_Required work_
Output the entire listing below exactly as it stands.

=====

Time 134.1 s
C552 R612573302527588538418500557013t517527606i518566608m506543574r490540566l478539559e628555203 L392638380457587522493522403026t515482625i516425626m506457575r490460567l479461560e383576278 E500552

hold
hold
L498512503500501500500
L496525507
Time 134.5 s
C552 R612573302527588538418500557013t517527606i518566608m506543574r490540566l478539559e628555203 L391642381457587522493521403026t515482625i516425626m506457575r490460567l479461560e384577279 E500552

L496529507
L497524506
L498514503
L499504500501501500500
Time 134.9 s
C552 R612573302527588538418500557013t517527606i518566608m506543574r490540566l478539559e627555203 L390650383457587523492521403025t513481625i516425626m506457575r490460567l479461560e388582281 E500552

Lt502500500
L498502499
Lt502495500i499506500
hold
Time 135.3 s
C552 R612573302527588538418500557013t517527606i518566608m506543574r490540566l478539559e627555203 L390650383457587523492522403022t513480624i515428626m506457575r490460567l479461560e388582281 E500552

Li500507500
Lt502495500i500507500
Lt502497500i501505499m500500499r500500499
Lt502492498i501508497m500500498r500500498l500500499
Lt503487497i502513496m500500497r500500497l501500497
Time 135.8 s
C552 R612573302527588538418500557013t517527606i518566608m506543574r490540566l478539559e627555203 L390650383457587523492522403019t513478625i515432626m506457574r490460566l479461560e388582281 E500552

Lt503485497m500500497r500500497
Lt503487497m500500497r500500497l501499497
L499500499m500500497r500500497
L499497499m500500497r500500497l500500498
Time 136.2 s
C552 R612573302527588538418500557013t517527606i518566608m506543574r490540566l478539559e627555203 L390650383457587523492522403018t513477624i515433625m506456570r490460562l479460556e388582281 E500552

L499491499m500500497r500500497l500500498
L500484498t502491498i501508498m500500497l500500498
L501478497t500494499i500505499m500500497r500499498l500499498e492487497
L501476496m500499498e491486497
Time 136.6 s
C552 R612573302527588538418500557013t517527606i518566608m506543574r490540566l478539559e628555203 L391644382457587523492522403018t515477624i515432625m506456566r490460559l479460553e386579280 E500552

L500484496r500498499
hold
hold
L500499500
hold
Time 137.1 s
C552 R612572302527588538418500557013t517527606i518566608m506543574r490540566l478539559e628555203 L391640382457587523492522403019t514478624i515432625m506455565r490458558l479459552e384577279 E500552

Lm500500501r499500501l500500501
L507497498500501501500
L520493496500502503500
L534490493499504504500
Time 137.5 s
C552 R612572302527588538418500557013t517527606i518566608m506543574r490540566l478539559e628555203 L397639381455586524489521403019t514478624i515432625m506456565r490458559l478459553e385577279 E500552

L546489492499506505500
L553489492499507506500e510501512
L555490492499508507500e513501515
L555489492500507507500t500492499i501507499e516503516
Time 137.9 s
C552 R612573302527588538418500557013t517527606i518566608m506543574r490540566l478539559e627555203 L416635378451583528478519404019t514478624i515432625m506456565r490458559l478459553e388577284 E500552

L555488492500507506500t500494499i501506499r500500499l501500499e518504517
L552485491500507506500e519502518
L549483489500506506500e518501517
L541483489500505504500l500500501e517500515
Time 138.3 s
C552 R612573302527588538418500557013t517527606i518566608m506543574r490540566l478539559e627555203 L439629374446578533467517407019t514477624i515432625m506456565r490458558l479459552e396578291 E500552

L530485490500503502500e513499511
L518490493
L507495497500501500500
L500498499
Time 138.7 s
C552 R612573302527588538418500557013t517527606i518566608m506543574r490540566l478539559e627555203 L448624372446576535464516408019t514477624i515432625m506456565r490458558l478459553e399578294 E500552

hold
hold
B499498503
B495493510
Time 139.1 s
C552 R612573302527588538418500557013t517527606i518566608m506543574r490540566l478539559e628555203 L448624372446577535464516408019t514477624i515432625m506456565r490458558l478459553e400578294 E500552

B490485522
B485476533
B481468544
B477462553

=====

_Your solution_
Time 134.1 s
C552 R612573302527588538418500557013t517527606i518566608m506543574r490540566l478539559e628555203 L392638380457587522493522403026t515482625i516425626m506457575r490460567l479461560e383576278 E500552

hold
hold
L498512503500501500500
L496525507
Time 134.5 s
C552 R612573302527588538418500557013t517527606i518566608m506543574r490540566l478539559e628555203 L391642381457587522493521403026t515482625i516425626m506457575r490460567l479461560e384577279 E500552

L496529507
L497524506
L498514503
L499504500501501500500
Time 134.9 s
C552 R612573302527588538418500557013t517527606i518566608m506543574r490540566l478539559e627555203 L390650383457587523492521403025t513481625i516425626m506457575r490460567l479461560e388582281 E500552

Lt502500500
L498502499
Lt502495500i499506500
hold
Time 135.3 s
C552 R612573302527588538418500557013t517527606i518566608m506543574r490540566l478539559e627555203 L390650383457587523492522403022t513480624i515428626m506457575r490460567l479461560e388582281 E500552

Li500507500
Lt502495500i500507500
Lt502497500i501505499m500500499r500500499
Lt502492498i501508497m500500498r500500498l500500499
Lt503487497i502513496m500500497r500500497l501500497
Time 135.8 s
C552 R612573302527588538418500557013t517527606i518566608m506543574r490540566l478539559e627555203 L390650383457587523492522403019t513478625i515432626m506457574r490460566l479461560e388582281 E500552

Lt503485497m500500497r500500497
Lt503487497m500500497r500500497l501499497
L499500499m500500497r500500497
L499497499m500500497r500500497l500500498
Time 136.2 s
C552 R612573302527588538418500557013t517527606i518566608m506543574r490540566l478539559e627555203 L390650383457587523492522403018t513477624i515433625m506456570r490460562l479460556e388582281 E500552

L499491499m500500497r500500497l500500498
L500484498t502491498i501508498m500500497l500500498
L501478497t500494499i500505499m500500497r500499498l500499498e492487497
L501476496m500499498e491486497
Time 136.6 s
C552 R612573302527588538418500557013t517527606i518566608m506543574r490540566l478539559e628555203 L391644382457587523492522403018t515477624i515432625m506456566r490460559l479460553e386579280 E500552

L500484496r500498499
hold
hold
L500499500
hold
Time 137.1 s
C552 R612572302527588538418500557013t517527606i518566608m506543574r490540566l478539559e628555203 L391640382457587523492522403019t514478624i515432625m506455565r490458558l479459552e384577279 E500552

Lm500500501r499500501l500500501
L507497498500501501500
L520493496500502503500
L534490493499504504500
Time 137.5 s
C552 R612572302527588538418500557013t517527606i518566608m506543574r490540566l478539559e628555203 L397639381455586524489521403019t514478624i515432625m506456565r490458559l478459553e385577279 E500552

L546489492499506505500
L553489492499507506500e510501512
L555490492499508507500e513501515
L555489492500507507500t500492499i501507499e516503516
Time 137.9 s
C552 R612573302527588538418500557013t517527606i518566608m506543574r490540566l478539559e627555203 L416635378451583528478519404019t514478624i515432625m506456565r490458559l478459553e388577284 E500552

L555488492500507506500t500494499i501506499r500500499l501500499e518504517
L552485491500507506500e519502518
L549483489500506506500e518501517
L541483489500505504500l500500501e517500515
Time 138.3 s
C552 R612573302527588538418500557013t517527606i518566608m506543574r490540566l478539559e627555203 L439629374446578533467517407019t514477624i515432625m506456565r490458558l479459552e396578291 E500552

L530485490500503502500e513499511
L518490493
L507495497500501500500
L500498499
Time 138.7 s
C552 R612573302527588538418500557013t517527606i518566608m506543574r490540566l478539559e627555203 L448624372446576535464516408019t514477624i515432625m506456565r490458558l478459553e399578294 E500552

hold
hold
B499498503
B495493510
Time 139.1 s
C552 R612573302527588538418500557013t517527606i518566608m506543574r490540566l478539559e628555203 L448624372446577535464516408019t514477624i515432625m506456565r490458558l478459553e400578294 E500552

B490485522
B485476533
B481468544
B477462553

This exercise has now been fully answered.